From a recruiting perspective, that complicates matters. BYU, a Mormon institution, typically has scholarships waiting for athletes who go on missions, but the practice is not so common at other schools.

Lange says he would be willing to play a year before leaving or return as a walk-on player with an eye on earning a scholarship after his mission.

"I've seen some of these college teams play," Olofson says. "I think he could start for some of them right now."

Cory Lange needs people to notice.

After all, how is one of the Central Section's best guards supposed to find a college home when recruiters don't venture far enough off the beaten path to reach this mountain town?

"I don't think we get a lot of respect, and I guess you could say that for me, too," Lange says. "I'm up here by myself at a small school. It's just hard to get your name out there."
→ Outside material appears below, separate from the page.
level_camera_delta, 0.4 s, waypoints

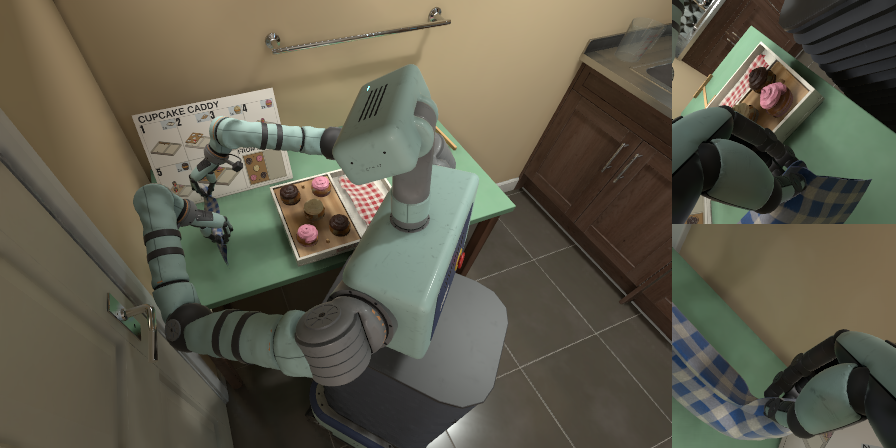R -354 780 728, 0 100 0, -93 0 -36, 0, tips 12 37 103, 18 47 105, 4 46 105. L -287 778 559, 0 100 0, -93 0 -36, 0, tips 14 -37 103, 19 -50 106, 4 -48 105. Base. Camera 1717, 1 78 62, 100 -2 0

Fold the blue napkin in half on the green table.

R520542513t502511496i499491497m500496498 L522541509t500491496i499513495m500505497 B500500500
Lange had the same dreams as any young athlete, but despite his talent, he didn't seriously consider a Division I scholarship a possibility until last year.

Of course, most schools still haven't taken notice.
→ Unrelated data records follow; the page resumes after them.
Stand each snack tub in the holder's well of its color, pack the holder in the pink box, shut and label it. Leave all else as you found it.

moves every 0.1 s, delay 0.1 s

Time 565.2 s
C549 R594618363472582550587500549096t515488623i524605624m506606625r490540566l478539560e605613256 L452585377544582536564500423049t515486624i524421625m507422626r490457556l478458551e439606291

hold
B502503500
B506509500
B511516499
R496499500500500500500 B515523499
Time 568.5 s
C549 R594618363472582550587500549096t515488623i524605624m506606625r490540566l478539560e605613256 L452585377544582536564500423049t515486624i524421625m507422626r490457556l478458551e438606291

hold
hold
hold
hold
"It's mind-boggling to me that we've only heard from a couple of schools," Olofson says.

People finally might be starting to realize this Lange kid is pretty good. ESPN named him its player of the week for the West region on Feb. 1, when he followed up a 45-point, 12-rebound performance against Taft with a 48-point effort at Bakersfield Christian.

"It's starting to pick up a little bit," Lange says. "The ESPN thing helped, and I'm just getting a little more attention."

Of course, ESPN spelled his name wrong on its website, too: This "Corey" Lange must be a heck of a player.

"I thought he was the MVP of our league as a sophomore, but they didn't give it to him," says Wasco coach Mark Hutson, the section's all-time leader in coaching victories. "Frankly, I think he's the best player in town right now, and I don't think it's close. He does it day in, day out. He gets box-and-one (defenses) every night. He just goes out and plays the game."

Cory Lange doesn't need people to notice.

That's the thing: Lange has aspirations, and he's willing to do a lot to reach them.

But not anything. Erase from your mind the image of the loud, look-at-me basketball star. There will be no chest bumps, no "What, me?" looks to the referee, no gloating.

Lange didn't even try to dunk until he reached high school and a couple of friends in P.E. class demanded that he try.

"I said, 'I can't dunk; I'm a freshman,'" Lange says. "So I finally tried it, did it, and I'm like, 'Whoa. Did I just do that?'"

Lange never has an idea of how many points he has unless he catches a glimpse of the box score in the newspaper the next day.

"I don't really realize how much I'm scoring," Lange says. "My parents don't keep track, unless it's my dad telling me how many turnovers I had. I just figure, if they aren't gonna stop me, I've got to score. But I don't think about how many."

Whatever the antonym of primma donna is, we just found its face. Lange has a girlfriend he plans to marry sooner rather than later. His family hosts team dinners. He prays before games and has never played on a Sunday. He has never gotten a technical foul.

"If I ever do, my mom says she'll come onto the court to yell at me," Lange says. "She says, 'No excuses. You don't act negatively.' So I don't."

Lange lights up at the mention of his family (his four older brothers and older sister have driven from all across the state to see him play this year) or his teammates ("I like double teams, because that means I can get one of the other guys a shot").

Lange is easy-going, sincere, and unassuming. And yet, when Lange is on the court, rare is the defender on whom he can't impose his will.

"He's probably the most popular kid on campus," Olofson says, "because he's not arrogant. He doesn't consider himself special, even though he very easily could. He's one of those guys you want as a son, too."

This is Cory Lange: Talented yet humble, unassuming but impossible not to notice.

"He's the best I've ever had," Olofson says. "He's a superstar."